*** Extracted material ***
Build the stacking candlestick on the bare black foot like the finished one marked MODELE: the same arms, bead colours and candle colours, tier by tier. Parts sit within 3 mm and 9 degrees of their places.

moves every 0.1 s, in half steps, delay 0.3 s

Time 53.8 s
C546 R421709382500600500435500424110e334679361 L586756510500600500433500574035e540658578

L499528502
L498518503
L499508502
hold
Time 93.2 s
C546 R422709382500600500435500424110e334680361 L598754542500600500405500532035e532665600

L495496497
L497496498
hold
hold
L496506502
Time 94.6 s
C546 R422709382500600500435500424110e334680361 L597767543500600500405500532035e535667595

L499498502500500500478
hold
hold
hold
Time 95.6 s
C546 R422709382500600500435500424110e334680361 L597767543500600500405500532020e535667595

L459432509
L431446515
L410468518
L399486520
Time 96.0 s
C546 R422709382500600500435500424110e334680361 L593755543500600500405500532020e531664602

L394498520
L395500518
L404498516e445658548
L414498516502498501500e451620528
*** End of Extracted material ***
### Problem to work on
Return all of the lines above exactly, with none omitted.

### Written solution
Build the stacking candlestick on the bare black foot like the finished one marked MODELE: the same arms, bead colours and candle colours, tier by tier. Parts sit within 3 mm and 9 degrees of their places.

moves every 0.1 s, in half steps, delay 0.3 s

Time 53.8 s
C546 R421709382500600500435500424110e334679361 L586756510500600500433500574035e540658578

L499528502
L498518503
L499508502
hold
Time 93.2 s
C546 R422709382500600500435500424110e334680361 L598754542500600500405500532035e532665600

L495496497
L497496498
hold
hold
L496506502
Time 94.6 s
C546 R422709382500600500435500424110e334680361 L597767543500600500405500532035e535667595

L499498502500500500478
hold
hold
hold
Time 95.6 s
C546 R422709382500600500435500424110e334680361 L597767543500600500405500532020e535667595

L459432509
L431446515
L410468518
L399486520
Time 96.0 s
C546 R422709382500600500435500424110e334680361 L593755543500600500405500532020e531664602

L394498520
L395500518
L404498516e445658548
L414498516502498501500e451620528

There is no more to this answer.